SAFE is synonymous with Simple Agreement for Future Equity. It`s a smart way for startups to raise debt-free seed funds. Startups are now entering into agreements with investors to obtain a certain amount of money in exchange for shares that the investor will receive at a later date. The next date in post-money-SAFEs is usually the date on which the start-up cancels a price-action cycle, usually their A-series. Safe standard agreements also provide for other major events, such as the founders who sell the business or close the store. The post-money valuation cap is one of the most popular types of SAFEs, but there are also discount SAFEs (where the investor receives shares on the basis of a discount instead of a valuation cap), the valuation ceiling and discount SAFEs (where the valuation cap and discount are taken into account) or Most Favored Nation (MFN) SAFEs. The new SAFE forms after YC money can be downloaded here. We have a standard agreement for all our investments. We invest $1250,000 in a “post-money” agreement for future capital, and we enter into an agreement with the company and the founders that defines certain specific YC guidelines and rights, including a right to participate in future corporate financing cycles (the “YC agreement”).
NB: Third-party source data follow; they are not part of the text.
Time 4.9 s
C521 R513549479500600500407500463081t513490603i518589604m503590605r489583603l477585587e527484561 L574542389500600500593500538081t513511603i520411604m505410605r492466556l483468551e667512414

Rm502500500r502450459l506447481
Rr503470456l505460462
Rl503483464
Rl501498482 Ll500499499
Finally, it is sometimes difficult to compare the offers of different accelerators. What is important is that we do not charge companies fees to be part of YC. We understand the complex reasons why some accelerators levy royalties on companies that participate in their programs and, while we do not believe this is bad behaviour, founders should naturally deduct these costs from the investment when considering these offers. We also strive to avoid all terms “gotcha” such as improved yields in downside exit scenarios and similar provisions. Unlike a convertible loan, a SAFE is not a loan; It`s more like an arrest warrant. In particular, no interest or due date is paid and SAFes are therefore not subject to the rules under which debts may be in many jurisdictions. This simplicity is the main motivation of a SAFE. “Safes should work in the same way as convertible notes, but with fewer complications,” says startup accelerator Y Combinator. We invest in U.S., Cayman, Singaporean and Canadian companies.
We have founders applying for YC from around the world, and many have already become familiar with their home countries. We present to the founders lawyers who can develop the best process for setting up a business (or parent company) in a jurisdiction in which we can invest. Often, the founders retain their original unit as a subsidiary of a new parent company and the original unit will continue to operate in their home country. At the end of 2013, Y Combinator published the Simple Agreement for Future Equity (“SAFE”) investment instrument as an alternative to convertible debt.  This investment vehicle is now known in the U.S. and Canada because of its simplicity and low transaction costs. However, as use is increasingly frequent, concerns have arisen about its potential impact on entrepreneurs, particularly where several SAFE investment cycles take place prior to a private equity cycle and potential risks to un accredited crowdfunding investors who could invest in the SAFes of companies that realistically, never receive venture capital financing and therefore never convert to equity.  YC Batch Investment: We invest $1250,000 in return for 7% of your business with a simple “post-money” agreement for the future (the “YC Safe”). We think 125k is currently the right amount for founders to run their business and pay expenses for about 5-6 months, and sometimes even more.